Dutch Contributor Presentation: Jan Troost

  Part of Brave New World Exhibition

In this video Jan Troost  of the Kreukel Collectief talks about an old t-shirt he found that takes him back to his days of protesting about genetic screening at various genetics conferences.

[Jan Troost translated into English from the video] Yes. This is a very old T-shirt. Luckily my wife hadn’t thrown it out yet. It was made in the 1990s.

close-up photograph of an older white male wearing a t-shirt with the words 'Fair Game' printed on it under a bullseye.

Fair Game T-Shirt – Jan Troost

The first time I was confronted with ethics was in Pavia, during a congress of the Osteogenesis Imperfecta Foundation I attended. At that time a doctor approached me and said:

“This is my first time seeing an actual person with O.I. instead of under a microscope.”

That startled me, to be honest. I decided with a WIG group in Nijmegen, Yvon Bakker en Michelle Goore en Hans, to start the action group FAIR GAME. For those who can’t see the picture: the T-shirt has a bull’s eye with FAIR GAME? underneath. The bull’s eye has a DNA helix in the middle. The fact of the matter is I have a hereditary disability with a 50% chance of inheritance. I married in 1988. In 1990 we thought:

“It’s time for people with disabilities to formulate their own vision.”

At the time that did not really happen. PSLP had meetings we disrupted with these T-shirts. Because they involved the parents and medical specialists. But people with disabilities never got the floor. In 1994 we organised the symposium ‘Child To Order’ in De Lindenberg in Nijmegen. Peter van Ingen, a Dutch journalist, caught wind of it and joined too. It was actually the first time that people with disabilities shared their own vision. It was often said:

“Listen up, if you can avoid this…”

All the while side-eying me:

“… that’s not a bad thing, right? … “We can prevent a lot of suffering.”

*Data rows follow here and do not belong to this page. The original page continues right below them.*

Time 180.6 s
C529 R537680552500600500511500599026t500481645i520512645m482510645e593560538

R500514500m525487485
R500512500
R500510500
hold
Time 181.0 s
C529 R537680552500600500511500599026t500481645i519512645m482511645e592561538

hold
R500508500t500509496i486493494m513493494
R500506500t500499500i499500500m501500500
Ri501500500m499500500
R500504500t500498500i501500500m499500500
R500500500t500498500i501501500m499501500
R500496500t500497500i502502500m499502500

The lists for genetic screening got longer and longer. ‘The Perfect Child’, a book that was published at the time by Doctor Jansen who said that Down syndrome was incompatible with life. Yvon had a muscular disease, Michelle had spina bifida, So we thought:

“Well … We’re not talking about you, of course!”

Insurance companies became increasingly involved and then we decided to organise that symposium in Nijmegen. That was actually the first time people with disabilities spoke up and shared their vision. The choice to have children or not, I know that myself, is very hard. I have to be honest: Beforehand we thought of everything we could, just not that we would have twins who would die shortly after birth. They did not have O.I., like me. The doctor immediately said:

“You should have done genetic screening!”

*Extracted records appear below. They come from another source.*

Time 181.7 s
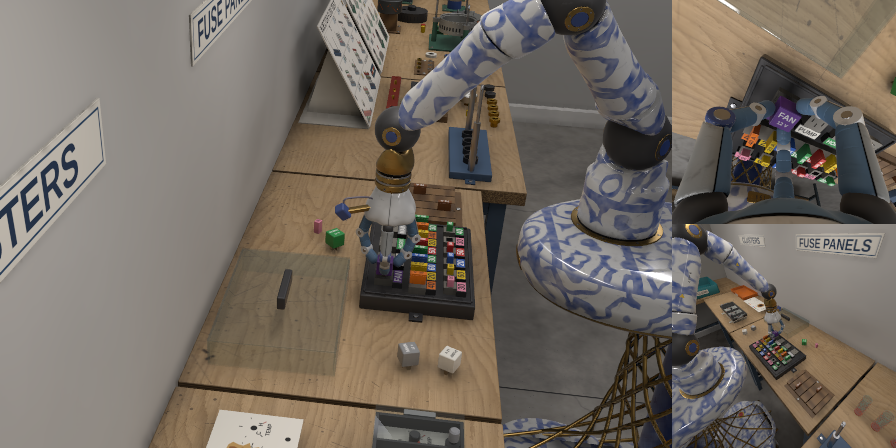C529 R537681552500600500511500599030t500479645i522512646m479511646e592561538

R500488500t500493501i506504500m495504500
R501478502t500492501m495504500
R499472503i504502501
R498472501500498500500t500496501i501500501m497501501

That’s not what you want to hear when you’re expecting. It’s good to realise that we found out then that doctors and gynaecologists are required by protocol to ask twice during a pregnancy whether you want genetic screening or not. My own disability was a mutation,  so being a mutation I can never blame my parents. They didn’t know. But we do know. That is a whole new way of … How do we deal with that in the future?

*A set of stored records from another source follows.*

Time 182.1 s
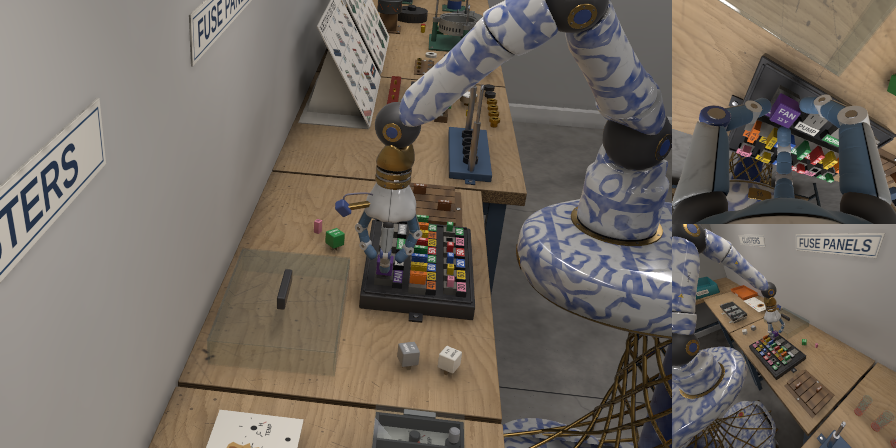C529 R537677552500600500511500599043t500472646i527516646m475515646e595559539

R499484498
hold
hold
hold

And the T-shirt? It might be slightly washed out, but I will keep it a bit longer. It might one day end up in a museum, you never know.


Henriette Sandvoort of the Kreukel Collectief responds to Jan Troost’s reminiscences in the following video.

The translated text is presented in poetry format, as follows:

Worthy people
We are all human
We all have our own wishes
Everyone matters
No matter how big or small

Every person is worthy
And is on this earth for a reason
Whoever you are and whatever your flaws
Nobody should be excluded or cast out

We need each other
Nobody is redundant
Nobody is flawless and perfect
Every person has some sort of defect

Life is meant for everyone
And we keep each other going
We must do it together, together we are strong
That is the strength in our work


Outlawed: Sander Hilberink of the Kreukel Collectief responds in video with the following poem to Jan Troost’s Object 3: Fair Game

I’m the outlaw of normality
Criticized by the walkers, silenced by the talkers
Threatening their air castle, the jester causing hassle
As diversity means nonconformity

I’m the outlaw of normality
Personalized as fool, exception to the rule
Reflecting their fears, their inviolability pierced
As diversity means unpredictability

I’m the outlaw of normality
Scavenged for my genes, apologized for what I mean
Endangering their prosperity, their defective posterity
As diversity means inferiority

Although outlawed by the ableist monster
I do not hide, I do not run
I vigorously and loudly wheel on
Until I victoriously finish in normality


(MICRO)BEAST OF BURDEN: In this video Piet Devosof the Kreukel Collectief explains his poetic response to Jan Troost’s contribution Object 3: Fair Game. 

In the bud unbroached
I was rid of being;
eight cells bereft of self,
a nobody, between nothing and existing,
thought of best as absent.

Where profit spells every one’s pulse,
my chromosome count weighs too heavy,
as my intended parents were told,
my code read like dead capital;
nonetheless, theirs was the choice or guilt.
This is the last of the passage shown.